Do you believe in Writer’s Block?

When translating and when writing my own stuff, the page always looks as blank as my mind feels when I begin, and that feeling can last a while, but I just have to put words down on paper and eventually they flow.

What made you decide to self-publish?

What if you could discover France while reading the best French crime fiction in English? This simple question sums up the whole project behind Le French Book, the digital-first publishing venture I founded. It probably also my vision of life as an American living in France for so many years. I always loved crime fiction and thrillers and, I must admit, this is almost the only genre I read. After several years in France, I started to discover French crime fiction novels and was amazed by the richness and creativity of a great number of French authors. So I read, I read, I read. Then, I realized that only very few of these books were available in English and the idea dawned on me: these books need a larger audience and I must help English-language readers to discover them. Digital-first publishing is a great opportunity to bring these voices to new readers.

Are there any self-publishing tricks of the trade you’d like to share? What rules of craft or promotion do you live by?

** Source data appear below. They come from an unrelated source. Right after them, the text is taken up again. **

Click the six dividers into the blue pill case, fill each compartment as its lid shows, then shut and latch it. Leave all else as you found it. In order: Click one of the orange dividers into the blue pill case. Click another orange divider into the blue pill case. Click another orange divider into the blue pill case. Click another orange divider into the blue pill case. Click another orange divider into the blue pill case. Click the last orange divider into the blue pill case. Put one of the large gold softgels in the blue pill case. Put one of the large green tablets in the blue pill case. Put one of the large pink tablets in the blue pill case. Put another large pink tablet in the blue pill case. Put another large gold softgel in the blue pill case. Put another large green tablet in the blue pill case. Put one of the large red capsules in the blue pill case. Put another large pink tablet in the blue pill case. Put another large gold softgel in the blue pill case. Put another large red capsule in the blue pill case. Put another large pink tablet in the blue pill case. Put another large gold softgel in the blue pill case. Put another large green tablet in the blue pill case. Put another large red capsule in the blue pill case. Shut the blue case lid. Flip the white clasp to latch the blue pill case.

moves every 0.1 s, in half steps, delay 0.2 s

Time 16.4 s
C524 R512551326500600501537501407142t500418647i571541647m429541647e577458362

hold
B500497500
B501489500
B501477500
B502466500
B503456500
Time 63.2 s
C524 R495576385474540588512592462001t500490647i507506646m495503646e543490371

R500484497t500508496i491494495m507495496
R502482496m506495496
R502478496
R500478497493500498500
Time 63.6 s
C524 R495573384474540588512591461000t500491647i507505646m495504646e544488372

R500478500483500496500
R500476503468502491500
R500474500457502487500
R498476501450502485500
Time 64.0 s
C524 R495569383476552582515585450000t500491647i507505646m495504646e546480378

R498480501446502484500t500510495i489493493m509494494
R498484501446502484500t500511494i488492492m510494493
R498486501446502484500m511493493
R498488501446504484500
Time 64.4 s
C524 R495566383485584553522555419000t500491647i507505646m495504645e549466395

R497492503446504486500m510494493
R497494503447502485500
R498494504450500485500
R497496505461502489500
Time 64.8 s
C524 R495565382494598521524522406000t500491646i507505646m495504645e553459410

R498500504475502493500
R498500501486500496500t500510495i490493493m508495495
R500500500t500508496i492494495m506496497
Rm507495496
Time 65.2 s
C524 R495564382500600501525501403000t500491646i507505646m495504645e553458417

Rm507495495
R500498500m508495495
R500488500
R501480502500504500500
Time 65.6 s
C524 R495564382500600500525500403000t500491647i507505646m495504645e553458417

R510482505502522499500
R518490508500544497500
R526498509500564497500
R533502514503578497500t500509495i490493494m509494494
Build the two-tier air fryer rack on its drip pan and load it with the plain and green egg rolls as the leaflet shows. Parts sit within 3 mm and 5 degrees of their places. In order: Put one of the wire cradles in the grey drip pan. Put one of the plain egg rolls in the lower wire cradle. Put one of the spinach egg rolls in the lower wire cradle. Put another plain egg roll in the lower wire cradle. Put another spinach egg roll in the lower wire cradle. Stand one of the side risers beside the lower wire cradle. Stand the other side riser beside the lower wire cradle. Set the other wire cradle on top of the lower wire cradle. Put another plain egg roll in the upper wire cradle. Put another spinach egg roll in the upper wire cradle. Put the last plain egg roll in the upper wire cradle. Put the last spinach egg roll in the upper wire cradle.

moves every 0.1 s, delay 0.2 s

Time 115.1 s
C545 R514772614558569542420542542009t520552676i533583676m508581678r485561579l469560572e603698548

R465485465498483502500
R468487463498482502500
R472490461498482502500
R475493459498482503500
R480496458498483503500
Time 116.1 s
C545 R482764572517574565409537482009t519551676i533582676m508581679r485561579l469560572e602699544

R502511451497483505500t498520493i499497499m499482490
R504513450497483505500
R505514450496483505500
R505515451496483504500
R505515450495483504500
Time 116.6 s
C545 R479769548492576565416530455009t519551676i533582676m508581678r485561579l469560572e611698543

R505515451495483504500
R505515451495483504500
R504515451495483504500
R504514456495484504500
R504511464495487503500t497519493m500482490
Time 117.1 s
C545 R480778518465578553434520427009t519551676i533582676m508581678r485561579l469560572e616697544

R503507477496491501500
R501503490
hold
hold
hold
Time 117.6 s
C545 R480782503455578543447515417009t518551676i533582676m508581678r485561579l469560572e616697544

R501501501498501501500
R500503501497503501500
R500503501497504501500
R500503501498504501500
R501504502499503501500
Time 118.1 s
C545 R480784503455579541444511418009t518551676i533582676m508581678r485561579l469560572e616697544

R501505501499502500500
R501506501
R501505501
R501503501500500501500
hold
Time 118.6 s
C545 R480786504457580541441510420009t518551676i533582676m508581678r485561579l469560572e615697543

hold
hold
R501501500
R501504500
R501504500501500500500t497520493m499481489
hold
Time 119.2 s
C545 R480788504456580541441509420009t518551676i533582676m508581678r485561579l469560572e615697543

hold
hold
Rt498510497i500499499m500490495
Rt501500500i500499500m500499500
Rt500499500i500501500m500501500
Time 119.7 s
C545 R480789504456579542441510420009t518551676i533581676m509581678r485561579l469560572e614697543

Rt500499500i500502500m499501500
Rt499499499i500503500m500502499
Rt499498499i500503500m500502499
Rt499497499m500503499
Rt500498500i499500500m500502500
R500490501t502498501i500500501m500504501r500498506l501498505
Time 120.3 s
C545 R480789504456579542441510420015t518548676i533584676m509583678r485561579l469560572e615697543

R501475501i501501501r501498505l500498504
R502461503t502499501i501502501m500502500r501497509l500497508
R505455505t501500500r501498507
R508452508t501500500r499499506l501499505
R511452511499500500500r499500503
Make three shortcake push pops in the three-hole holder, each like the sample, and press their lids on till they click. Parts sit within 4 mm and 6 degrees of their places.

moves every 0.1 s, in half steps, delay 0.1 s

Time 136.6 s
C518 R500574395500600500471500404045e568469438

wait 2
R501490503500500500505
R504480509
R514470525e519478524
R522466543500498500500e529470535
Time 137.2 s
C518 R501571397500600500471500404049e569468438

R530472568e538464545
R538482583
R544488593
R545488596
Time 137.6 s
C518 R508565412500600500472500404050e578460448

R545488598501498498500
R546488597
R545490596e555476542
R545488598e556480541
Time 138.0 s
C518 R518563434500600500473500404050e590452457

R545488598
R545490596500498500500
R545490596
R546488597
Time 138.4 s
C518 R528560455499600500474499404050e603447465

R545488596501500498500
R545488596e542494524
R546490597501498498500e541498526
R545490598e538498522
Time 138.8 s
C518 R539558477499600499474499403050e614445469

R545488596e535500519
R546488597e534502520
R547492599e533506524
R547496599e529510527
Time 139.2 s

As the keynote speaker at the London Book Fair said this year, “Try everything.” I would add be patient. Do not dwell on failures. Just move on and try something else. I also have what I call my Ninja Publishing creed. When you practice martial arts, you practice and practice until each movement becomes automatic. And sometimes you practice in slow motion, which is a particularly difficult exercise. It forces you to do each movement perfectly, to position yourself just right, and then, ultimately when you pick up speed again, you are more precise, faster, and much more effective. How does this apply to publishing? Well, everything takes twice as long as you’d expect it. Don’t fight it. Each step needs to be positioned just right. Unhurried, but exact. The rest will follow.